You can take the diva out of Vegas but you can't take the Vegas out of the diva. Dion, who appeared in a silver sequin flared jumpsuit, took a detour from the emotional balladry to deliver a flashy, upbeat medley which included David Bowie's “Let's Dance,” “Kiss” by Prince, Patti LaBelle's “Lady Marmalade,” and Queen's stadium banger “Another One Bites the Dust.”
To cap the evening, Dion's encore gave her signature Academy Award-winning blockbuster hit, “My Heart Will Go On” true first-class treatment. She emerged in a frothy, other-worldly, cloud-like white gown as a fleet of tiny illuminated drones hovered around her, darting like stars against a blackened stage, and Dion herself glowing like a goddamn angelic iceberg ready to destroy hate, pain, and fear — because if there is any takeaway from Dion's rare Detroit appearance it is this: The girl has courage.

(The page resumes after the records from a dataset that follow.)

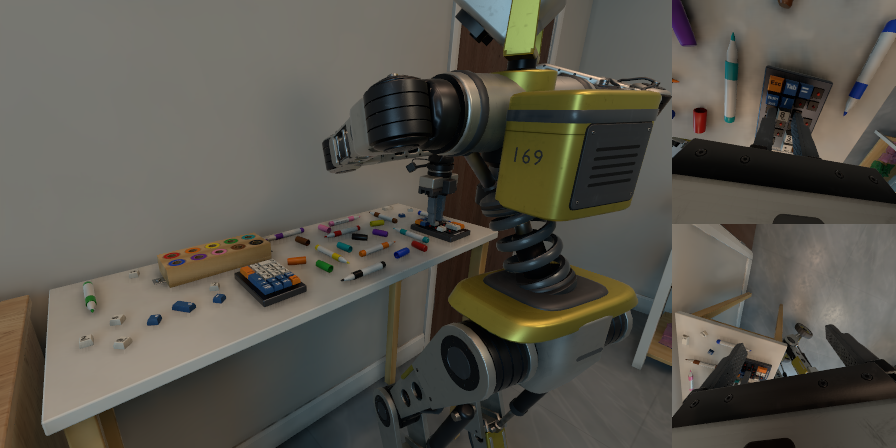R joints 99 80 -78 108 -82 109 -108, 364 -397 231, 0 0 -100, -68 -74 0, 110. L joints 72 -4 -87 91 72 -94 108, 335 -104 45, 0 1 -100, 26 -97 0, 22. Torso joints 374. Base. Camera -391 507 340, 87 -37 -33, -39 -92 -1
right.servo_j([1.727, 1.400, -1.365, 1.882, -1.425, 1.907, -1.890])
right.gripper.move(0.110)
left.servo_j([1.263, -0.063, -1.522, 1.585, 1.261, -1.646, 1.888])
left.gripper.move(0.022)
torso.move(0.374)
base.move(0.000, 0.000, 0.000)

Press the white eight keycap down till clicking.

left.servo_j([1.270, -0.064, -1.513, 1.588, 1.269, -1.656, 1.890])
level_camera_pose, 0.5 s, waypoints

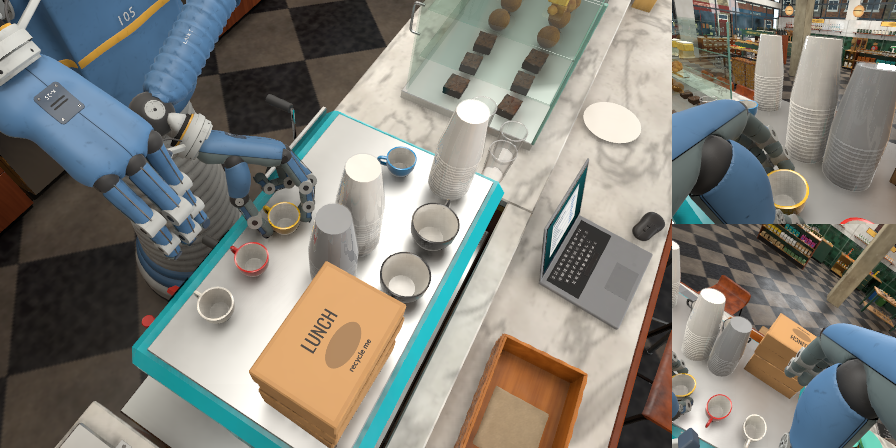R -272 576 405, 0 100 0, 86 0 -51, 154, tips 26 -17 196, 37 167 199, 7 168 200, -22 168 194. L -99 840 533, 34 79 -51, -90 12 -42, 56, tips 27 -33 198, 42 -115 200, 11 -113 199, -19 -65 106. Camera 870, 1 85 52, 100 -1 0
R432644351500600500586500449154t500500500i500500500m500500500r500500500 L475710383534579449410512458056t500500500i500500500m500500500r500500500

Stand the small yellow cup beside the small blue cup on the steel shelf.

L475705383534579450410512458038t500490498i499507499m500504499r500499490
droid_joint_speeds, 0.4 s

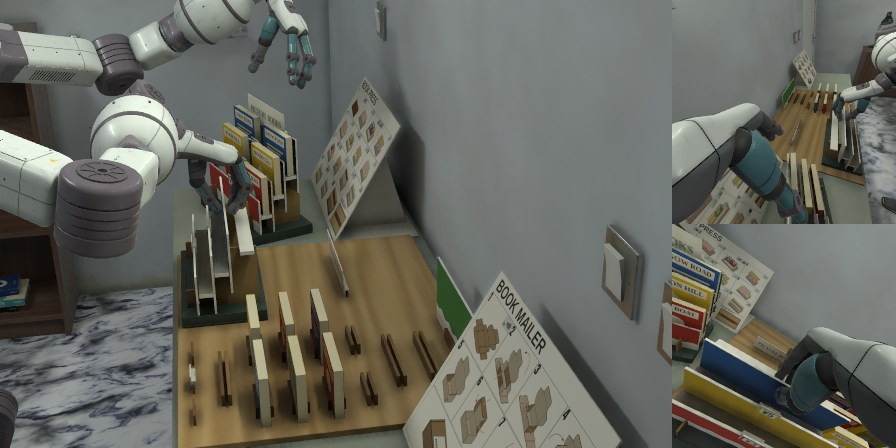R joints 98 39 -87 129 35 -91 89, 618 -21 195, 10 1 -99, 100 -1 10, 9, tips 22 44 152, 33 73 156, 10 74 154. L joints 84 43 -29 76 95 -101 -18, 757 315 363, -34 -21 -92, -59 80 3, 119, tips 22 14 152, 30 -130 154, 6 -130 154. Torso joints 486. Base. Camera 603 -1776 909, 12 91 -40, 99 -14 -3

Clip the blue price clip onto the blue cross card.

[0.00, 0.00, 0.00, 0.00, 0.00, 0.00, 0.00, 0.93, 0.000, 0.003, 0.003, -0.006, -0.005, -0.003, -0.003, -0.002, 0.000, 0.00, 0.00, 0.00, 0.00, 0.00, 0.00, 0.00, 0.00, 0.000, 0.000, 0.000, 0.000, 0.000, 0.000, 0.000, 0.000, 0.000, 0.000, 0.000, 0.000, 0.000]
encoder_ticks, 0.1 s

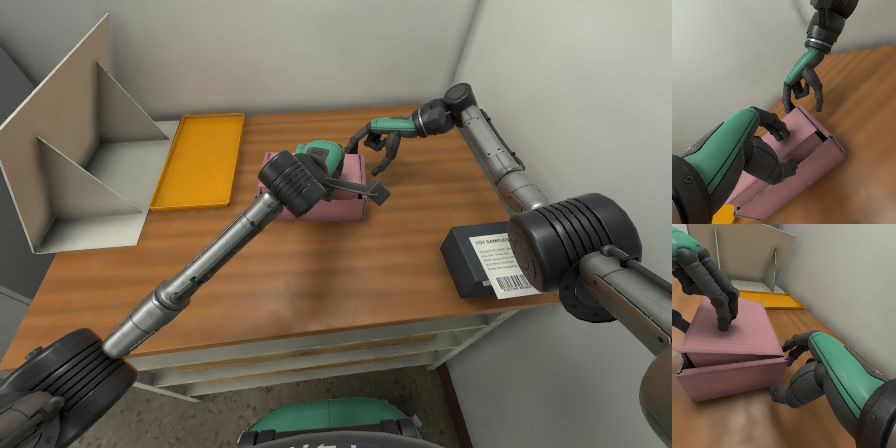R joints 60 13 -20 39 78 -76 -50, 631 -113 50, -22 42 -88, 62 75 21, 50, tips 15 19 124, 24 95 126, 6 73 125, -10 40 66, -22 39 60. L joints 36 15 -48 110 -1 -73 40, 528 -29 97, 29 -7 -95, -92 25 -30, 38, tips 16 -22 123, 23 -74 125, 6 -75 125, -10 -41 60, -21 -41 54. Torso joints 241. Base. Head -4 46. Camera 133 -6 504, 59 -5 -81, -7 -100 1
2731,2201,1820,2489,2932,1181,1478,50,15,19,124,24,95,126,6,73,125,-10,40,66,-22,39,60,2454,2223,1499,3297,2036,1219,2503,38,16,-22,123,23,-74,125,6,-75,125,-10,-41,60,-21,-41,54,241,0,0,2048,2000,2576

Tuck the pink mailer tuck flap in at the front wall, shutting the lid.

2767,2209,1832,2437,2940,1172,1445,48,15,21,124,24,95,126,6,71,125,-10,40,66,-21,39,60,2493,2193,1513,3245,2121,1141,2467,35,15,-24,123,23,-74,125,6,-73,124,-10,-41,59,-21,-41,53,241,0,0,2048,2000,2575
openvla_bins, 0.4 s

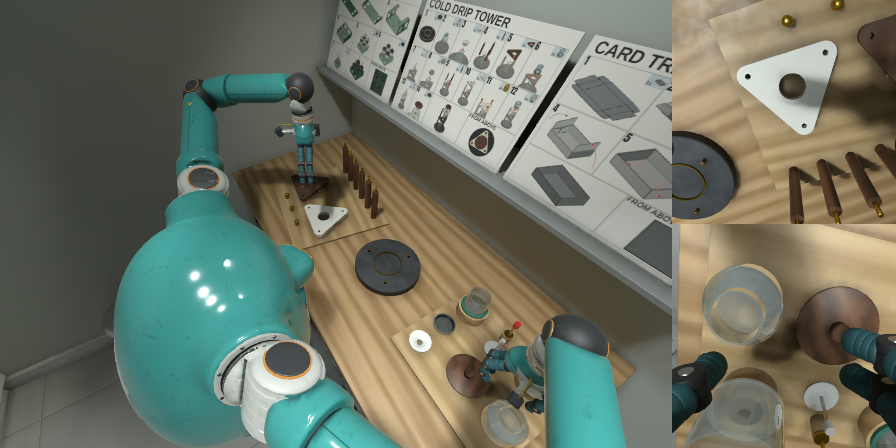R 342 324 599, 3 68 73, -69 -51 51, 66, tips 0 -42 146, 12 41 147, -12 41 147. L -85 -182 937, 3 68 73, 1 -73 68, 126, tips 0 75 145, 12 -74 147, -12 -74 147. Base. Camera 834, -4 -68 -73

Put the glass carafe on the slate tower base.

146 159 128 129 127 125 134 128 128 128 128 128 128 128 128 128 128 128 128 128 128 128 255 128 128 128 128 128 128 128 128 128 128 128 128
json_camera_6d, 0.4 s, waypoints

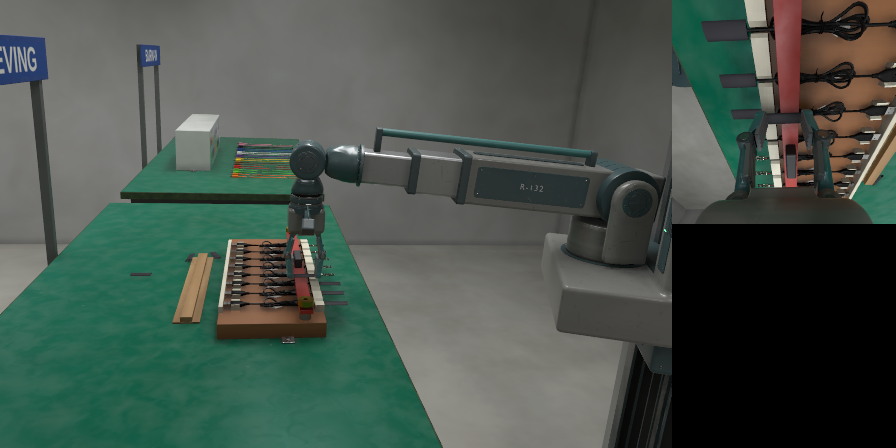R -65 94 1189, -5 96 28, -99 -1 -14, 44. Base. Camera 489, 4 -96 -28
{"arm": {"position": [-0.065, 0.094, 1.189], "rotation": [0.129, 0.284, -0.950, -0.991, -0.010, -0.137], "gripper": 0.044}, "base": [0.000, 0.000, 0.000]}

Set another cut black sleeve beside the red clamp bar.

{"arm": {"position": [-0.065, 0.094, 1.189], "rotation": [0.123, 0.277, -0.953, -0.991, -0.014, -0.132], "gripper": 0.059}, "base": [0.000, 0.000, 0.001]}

Though it's pretty much impossible to follow up "the Titanic song," Dion did just that with a “message of peace and harmony” as she soared into a beautifully restrained rendition of John Lennon's “Imagine” which held the crowd in a meditative moment of stillness and reflection, Dion being the flame on which we directed our focus. Our shared intention? To lure Dion back to Detroit sooner rather than later because she is the last of her kind, near or far.